La movida del sur: bares y malafollá
Cuando en los ochenta aterrizó la Transición, Madrid no tardó en capitalizar el relato oficial de cómo debía ser la modernidad española, acaparando los focos mediante la Movida. Mientras tanto, aquí en el sur se cocía otra cosa, y no era precisamente una copia periférica del fenómeno madrileño. La escena granadina de los ochenta y primeros noventa fue sustancialmente más áspera, menos glamurosa, profundamente callejera y escasamente arropada por los despachos de las multinacionales del disco.
Era tiempo de ruido y mala leche. Mientras Madrid tenía sus locales en pleno centro, los granadinos ensayaban literalmente en cuevas: las del Albaicín y la carretera de Murcia, camino del Sacromonte, donde por unas pocas pesetas al mes uno podía conectar un amplificador entre humedades y vecinos quejándose del estruendo. Por allí pasaron, por ejemplo, TNT, que formados en torno a Ángel Doblas, José Antonio García (pre-091) y al periodista Jesús Arias, tradujeron al castellano el imaginario del punk británico que les llegaba, entre otras personas, por vía de Sagrario Luna, vecina del Albaicín y futura biógrafa de The Clash. O KGB (con Eric pre-Lagartija y pre-Planetas a la batería), con una urgencia más new wave, más oscura, pero bien punki. Sus canciones eran de paro y hastío, con una actitud no exactamente nihilista (Granada tenía demasiada universidad para serlo del todo)3 sino más bien rabiosa y desencantada, hija de una democracia que había llegado pero no había repartido. El rock granadino de esta etapa estaba muy lejos del confeti televisivo del Rastro. Maroto, coge ya la moto.

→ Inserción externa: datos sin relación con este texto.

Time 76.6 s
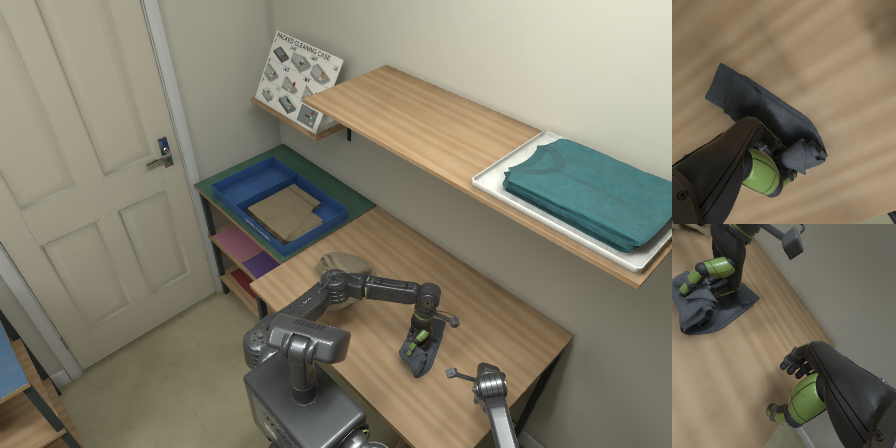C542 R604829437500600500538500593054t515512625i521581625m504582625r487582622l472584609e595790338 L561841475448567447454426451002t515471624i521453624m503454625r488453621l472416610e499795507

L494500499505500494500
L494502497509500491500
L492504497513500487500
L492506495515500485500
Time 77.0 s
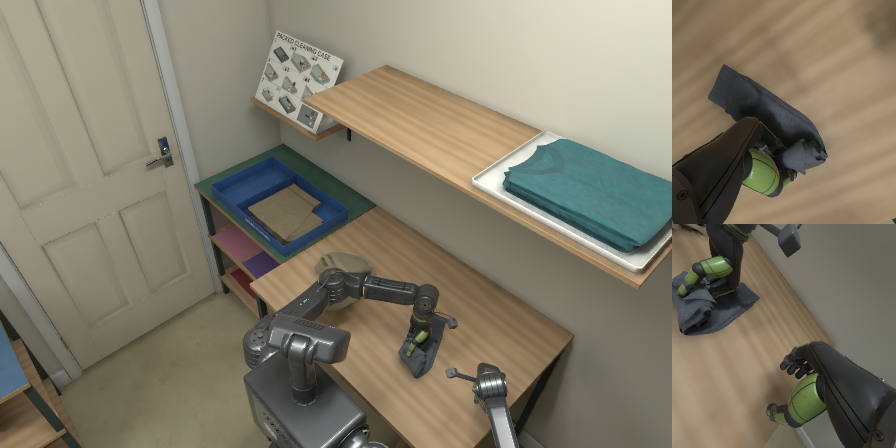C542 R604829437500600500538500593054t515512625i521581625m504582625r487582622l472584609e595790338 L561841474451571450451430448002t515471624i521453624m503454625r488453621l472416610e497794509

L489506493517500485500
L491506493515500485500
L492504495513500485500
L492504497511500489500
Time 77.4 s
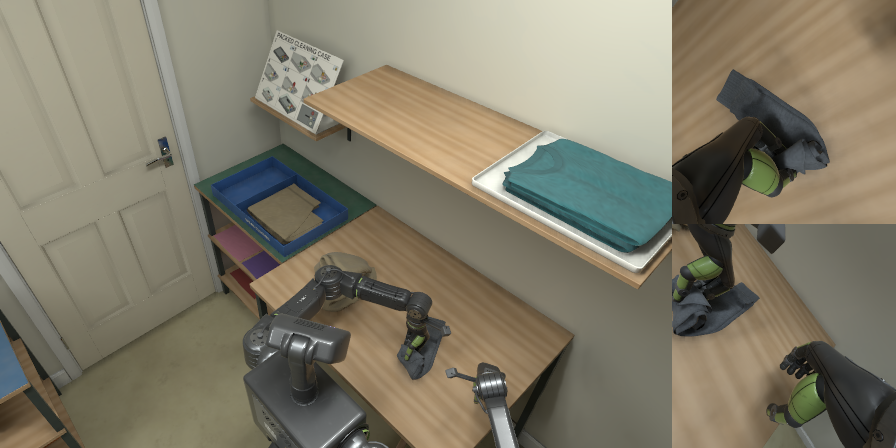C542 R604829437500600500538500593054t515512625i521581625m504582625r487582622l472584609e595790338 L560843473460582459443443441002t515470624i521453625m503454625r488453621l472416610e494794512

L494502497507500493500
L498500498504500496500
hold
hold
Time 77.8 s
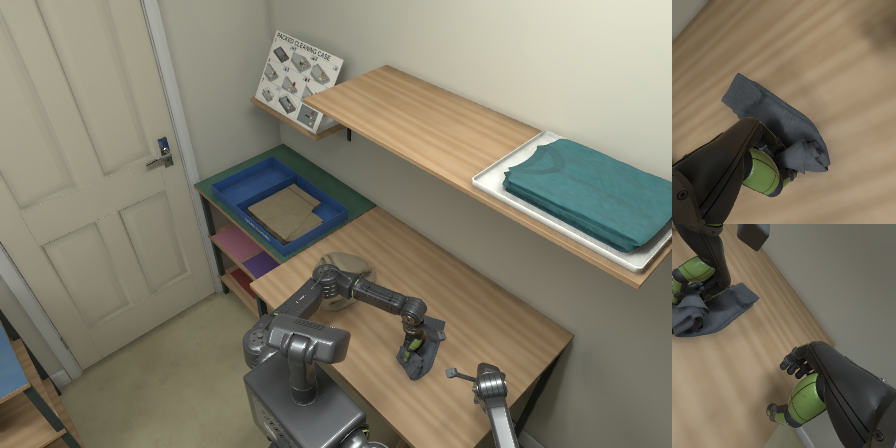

Esa autenticidad atrajo a un visitante célebre. Joe Strummer apareció en Granada en 1984, con The Clash desmoronándose por dentro tras la salida de Mick Jones y todavía un año antes del fracaso definitivo con Cut the Crap. Pasó temporadas en la ciudad, se hizo habitual de El Silbar, un bar de Pedro Antonio y acabó produciendo a 091 su segundo álbum, Más de cien lobos (1986), aunque la compañía remezcló la grabación y diluyó parte de su trabajo. Él mismo explicaba las razones de su viaje en este orden: porque estaba obsesionado con Andalucía, porque Londres era deprimente y, sobre todo, porque había venido a pensar. En pleno apogeo del pop como espectáculo, el frontman de la banda más ruidosa del momento se largó a una ciudad de cuestas y bares para callarse un rato y producirle un disco a unos chavales que recién empezaban. En 2013 el Ayuntamiento le puso una placeta en el Realejo. Tarde y mal, porque actualmente está completamente deteriorada y abandonada.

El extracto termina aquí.